The thwop-thwop-thwop of chopper blades drew his attention momentarily skyward. He glanced through the tinted upper part of the windshield of his rental car to see an emergency medical helicopter sweep across the sky. Those were never good. The helicopter veered northward, away from the interstate, disappearing after a time beyond the treetops of a distant ridge.
Soon after, traffic slowed. As the highway dipped into a broad valley, Grayson could see the long line of cars and trucks bogging the road ahead. Highway patrol car lights flashed and twirled beyond a point where the vehicles were being funneled into a single lane.
Grayson flipped his signal on and squeezed into an opening in the left lane. For close to an hour, he inched forward, stopping and going at intervals, until he could see a crane lifting a mangled van from the ravine off to the right side of the road. A nearly unrecognizable mass of metal. If the driver or any passengers had survived, it was a miracle. Someone had, though, or else they wouldn’t have bothered to bring in the helicopter.
Finally, Grayson cleared the point where the van had smashed through the guardrail. The highway opened back up into two lanes, freeing the space between the vehicles. Pushing his car back up to speed, he set the cruise. The car was a rental he’d selected based on affordability. His only requirements were something fuel efficient with cruise control and automatic transmission. He got that and little more: a two-door silver economy car with a radio and plain black interior. The suspension was stiff and the ride noisy, but he’d had to make precious few stops for gas along the way—a fact he was grateful for. It was cramped, but he didn’t plan on having it long, anyway.
Although the accident had temporarily diverted his attention, his hunger had returned in full force. The fullness of his bladder made the need for a break even more urgent. He focused his attention on finding an exit with services. It had been forty miles since the last one. He hadn’t been hungry then.
Judging by the online map he’d examined before he left, it hadn’t seemed all that far—only a few inches. The number of miles from Manhattan to Faderville, Kentucky had seemed irrelevant. He’d get there when he got there. Settling matters would take as long as needed and not a day more.

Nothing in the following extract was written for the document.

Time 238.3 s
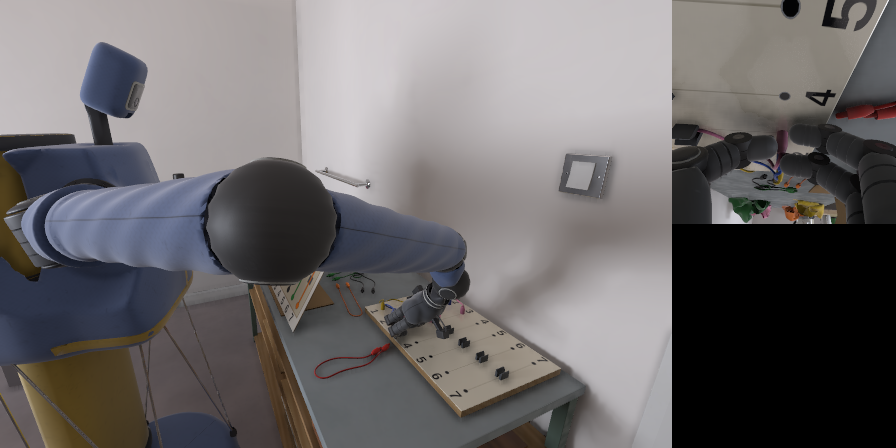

The cramp in his lower right leg had become unbearable. His knee and ankle ached to the point he found it hard to concentrate on his driving. Residual effects of being struck by a car just before his senior year in college, he’d been told. After his leg had healed, he’d refused prescription medication, even though the pain still lingered decades later. The only help, he’d been told by more than one doctor, would be ongoing physical therapy. The schedule had been too disruptive to his work, the exercises too rigorous for what seemed to make only a tiny difference. It was easier to accept his limitations than to try to overcome them.
At times like this, however, he remembered what it had been like to feel the immortality of youth, to be strong and fast and undaunted by the most demanding physical endeavors. Now, however, he felt older than his years, broken and compromised.
When the next exit came up, he got off. The only food was at a truck stop and fueling station. After putting gas in the car, he went to the restroom, washed his hands, then came out to order a greasy burger and overly salted fries. When he asked for water, the clerk slid a bottle with a fancy label across the counter.
Grayson regarded it with disdain. “Just water. In a cup, please. Not that. Water shouldn’t cost two dollars. It comes out of the tap for free. Or close to free, anyway.”
He hadn’t meant to sound so terse. It wasn’t normally his manner. But she’d assumed he wanted to pay extra for the convenience of a plastic bottle with a screw-on cap and a label that proclaimed its purity.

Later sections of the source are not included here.